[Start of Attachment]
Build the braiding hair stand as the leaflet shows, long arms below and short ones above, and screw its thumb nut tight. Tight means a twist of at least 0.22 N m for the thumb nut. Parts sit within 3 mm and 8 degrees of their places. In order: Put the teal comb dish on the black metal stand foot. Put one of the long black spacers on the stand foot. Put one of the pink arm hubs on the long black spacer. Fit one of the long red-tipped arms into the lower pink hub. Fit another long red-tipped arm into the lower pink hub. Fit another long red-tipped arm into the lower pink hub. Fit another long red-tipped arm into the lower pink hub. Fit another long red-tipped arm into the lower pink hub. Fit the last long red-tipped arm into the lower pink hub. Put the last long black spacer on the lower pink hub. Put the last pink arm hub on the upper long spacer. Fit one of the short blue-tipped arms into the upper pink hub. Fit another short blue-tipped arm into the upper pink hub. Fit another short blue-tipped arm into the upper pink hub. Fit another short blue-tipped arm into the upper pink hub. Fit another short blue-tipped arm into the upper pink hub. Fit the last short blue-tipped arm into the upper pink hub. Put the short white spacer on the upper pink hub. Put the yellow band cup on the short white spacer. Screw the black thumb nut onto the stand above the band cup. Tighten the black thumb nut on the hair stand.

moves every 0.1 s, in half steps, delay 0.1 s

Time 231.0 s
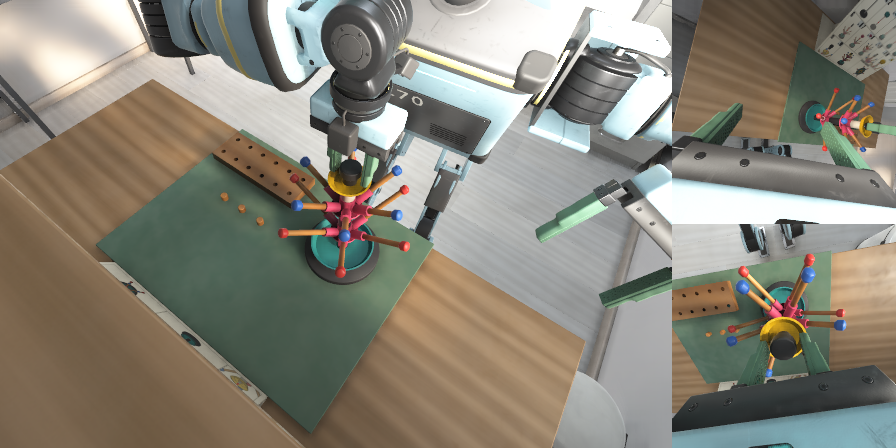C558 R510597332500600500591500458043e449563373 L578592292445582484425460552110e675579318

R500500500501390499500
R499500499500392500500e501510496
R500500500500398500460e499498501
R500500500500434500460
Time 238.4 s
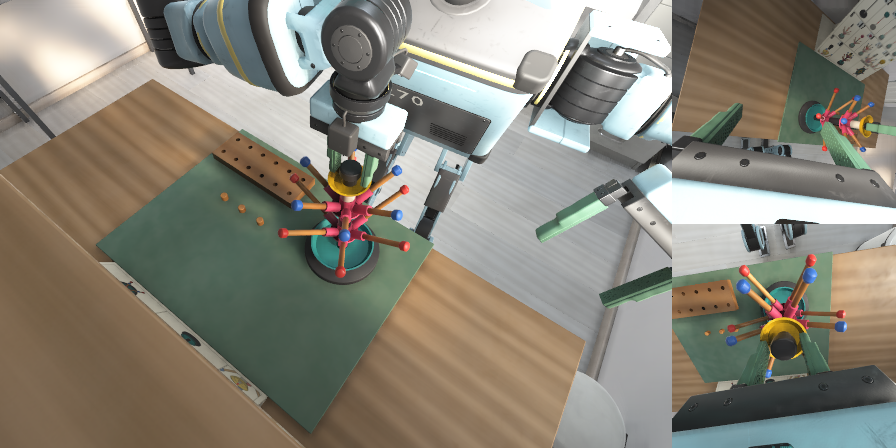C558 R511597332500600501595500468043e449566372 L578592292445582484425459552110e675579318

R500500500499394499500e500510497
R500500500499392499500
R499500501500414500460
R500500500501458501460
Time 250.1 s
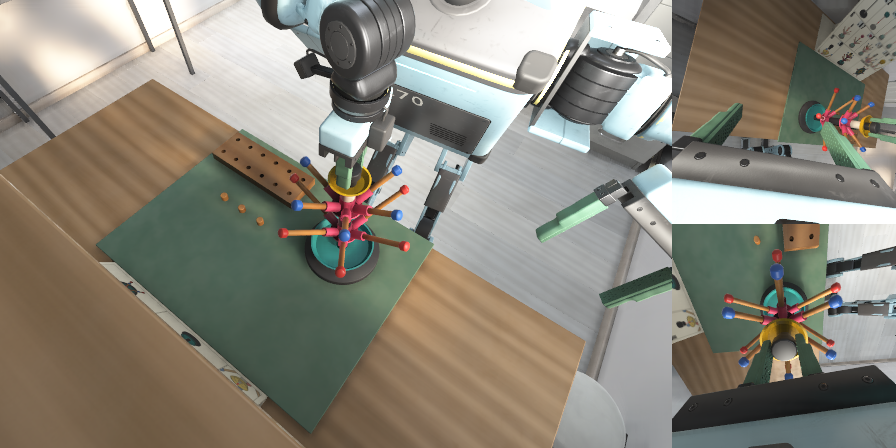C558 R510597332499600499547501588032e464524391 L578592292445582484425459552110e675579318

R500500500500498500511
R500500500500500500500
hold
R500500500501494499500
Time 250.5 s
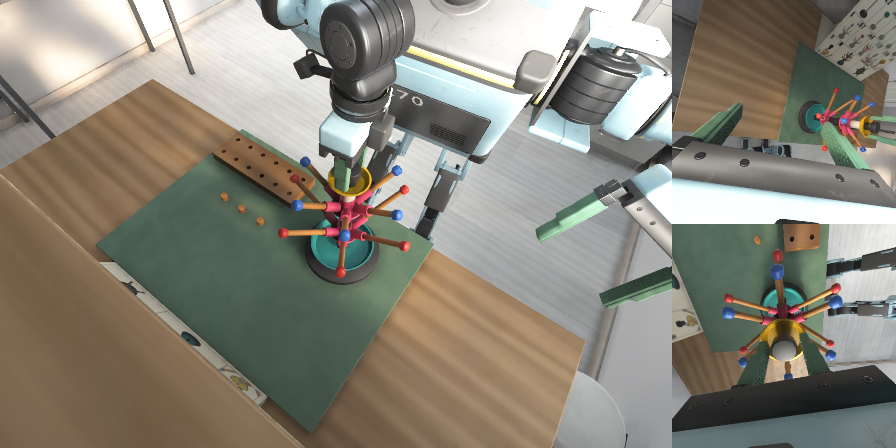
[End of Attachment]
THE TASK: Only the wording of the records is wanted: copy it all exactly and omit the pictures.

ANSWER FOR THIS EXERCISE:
Build the braiding hair stand as the leaflet shows, long arms below and short ones above, and screw its thumb nut tight. Tight means a twist of at least 0.22 N m for the thumb nut. Parts sit within 3 mm and 8 degrees of their places. In order: Put the teal comb dish on the black metal stand foot. Put one of the long black spacers on the stand foot. Put one of the pink arm hubs on the long black spacer. Fit one of the long red-tipped arms into the lower pink hub. Fit another long red-tipped arm into the lower pink hub. Fit another long red-tipped arm into the lower pink hub. Fit another long red-tipped arm into the lower pink hub. Fit another long red-tipped arm into the lower pink hub. Fit the last long red-tipped arm into the lower pink hub. Put the last long black spacer on the lower pink hub. Put the last pink arm hub on the upper long spacer. Fit one of the short blue-tipped arms into the upper pink hub. Fit another short blue-tipped arm into the upper pink hub. Fit another short blue-tipped arm into the upper pink hub. Fit another short blue-tipped arm into the upper pink hub. Fit another short blue-tipped arm into the upper pink hub. Fit the last short blue-tipped arm into the upper pink hub. Put the short white spacer on the upper pink hub. Put the yellow band cup on the short white spacer. Screw the black thumb nut onto the stand above the band cup. Tighten the black thumb nut on the hair stand.

moves every 0.1 s, in half steps, delay 0.1 s

Time 231.0 s
C558 R510597332500600500591500458043e449563373 L578592292445582484425460552110e675579318

R500500500501390499500
R499500499500392500500e501510496
R500500500500398500460e499498501
R500500500500434500460
Time 238.4 s
C558 R511597332500600501595500468043e449566372 L578592292445582484425459552110e675579318

R500500500499394499500e500510497
R500500500499392499500
R499500501500414500460
R500500500501458501460
Time 250.1 s
C558 R510597332499600499547501588032e464524391 L578592292445582484425459552110e675579318

R500500500500498500511
R500500500500500500500
hold
R500500500501494499500
Time 250.5 s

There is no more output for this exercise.